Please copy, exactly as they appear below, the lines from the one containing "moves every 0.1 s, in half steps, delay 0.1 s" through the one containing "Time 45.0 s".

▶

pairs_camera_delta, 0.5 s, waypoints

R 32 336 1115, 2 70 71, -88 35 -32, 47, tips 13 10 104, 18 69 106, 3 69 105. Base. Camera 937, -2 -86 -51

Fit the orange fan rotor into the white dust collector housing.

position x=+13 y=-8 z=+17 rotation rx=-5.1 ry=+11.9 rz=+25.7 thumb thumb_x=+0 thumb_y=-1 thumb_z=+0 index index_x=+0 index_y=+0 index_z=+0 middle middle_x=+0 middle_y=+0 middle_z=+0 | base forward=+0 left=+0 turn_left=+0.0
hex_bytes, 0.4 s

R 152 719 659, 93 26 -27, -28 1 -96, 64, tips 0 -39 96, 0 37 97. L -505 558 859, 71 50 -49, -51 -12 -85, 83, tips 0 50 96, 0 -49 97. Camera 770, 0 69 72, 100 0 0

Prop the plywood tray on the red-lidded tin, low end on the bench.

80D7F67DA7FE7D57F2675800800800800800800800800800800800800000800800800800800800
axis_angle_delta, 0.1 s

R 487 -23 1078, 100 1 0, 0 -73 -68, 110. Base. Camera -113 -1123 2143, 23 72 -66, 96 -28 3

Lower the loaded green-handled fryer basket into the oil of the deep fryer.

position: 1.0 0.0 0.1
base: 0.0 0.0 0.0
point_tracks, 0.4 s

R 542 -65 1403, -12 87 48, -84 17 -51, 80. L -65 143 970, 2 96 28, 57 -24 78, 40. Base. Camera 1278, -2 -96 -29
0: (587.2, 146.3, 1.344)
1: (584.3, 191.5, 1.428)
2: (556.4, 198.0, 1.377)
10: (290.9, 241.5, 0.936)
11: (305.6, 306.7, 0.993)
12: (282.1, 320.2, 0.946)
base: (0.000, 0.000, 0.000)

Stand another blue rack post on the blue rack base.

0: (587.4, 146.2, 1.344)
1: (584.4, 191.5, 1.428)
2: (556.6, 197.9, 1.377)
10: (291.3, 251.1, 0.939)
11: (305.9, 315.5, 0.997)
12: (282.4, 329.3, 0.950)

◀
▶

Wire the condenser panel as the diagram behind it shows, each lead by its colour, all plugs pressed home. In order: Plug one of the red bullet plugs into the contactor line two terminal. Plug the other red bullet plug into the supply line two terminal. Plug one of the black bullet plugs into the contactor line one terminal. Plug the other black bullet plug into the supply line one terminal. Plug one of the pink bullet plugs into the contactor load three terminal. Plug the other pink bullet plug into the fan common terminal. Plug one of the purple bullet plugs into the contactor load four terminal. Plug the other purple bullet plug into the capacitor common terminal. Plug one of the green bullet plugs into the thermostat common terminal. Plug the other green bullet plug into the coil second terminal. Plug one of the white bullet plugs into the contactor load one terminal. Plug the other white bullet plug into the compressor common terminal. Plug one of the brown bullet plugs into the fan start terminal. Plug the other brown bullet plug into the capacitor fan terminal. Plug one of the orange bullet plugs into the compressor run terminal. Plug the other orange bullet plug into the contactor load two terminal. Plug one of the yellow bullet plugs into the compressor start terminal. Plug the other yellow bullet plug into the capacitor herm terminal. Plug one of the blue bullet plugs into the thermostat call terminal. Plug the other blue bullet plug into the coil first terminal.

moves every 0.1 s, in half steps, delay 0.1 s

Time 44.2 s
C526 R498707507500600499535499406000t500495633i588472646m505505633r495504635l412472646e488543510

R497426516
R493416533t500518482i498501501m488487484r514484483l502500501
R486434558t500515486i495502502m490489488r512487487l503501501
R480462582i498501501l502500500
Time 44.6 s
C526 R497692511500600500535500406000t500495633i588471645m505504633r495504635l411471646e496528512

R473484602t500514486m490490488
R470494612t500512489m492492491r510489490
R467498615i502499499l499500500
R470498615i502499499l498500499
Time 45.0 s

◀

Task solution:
moves every 0.1 s, in half steps, delay 0.1 s

Time 44.2 s
C526 R498707507500600499535499406000t500495633i588472646m505505633r495504635l412472646e488543510

R497426516
R493416533t500518482i498501501m488487484r514484483l502500501
R486434558t500515486i495502502m490489488r512487487l503501501
R480462582i498501501l502500500
Time 44.6 s
C526 R497692511500600500535500406000t500495633i588471645m505504633r495504635l411471646e496528512

R473484602t500514486m490490488
R470494612t500512489m492492491r510489490
R467498615i502499499l499500500
R470498615i502499499l498500499
Time 45.0 s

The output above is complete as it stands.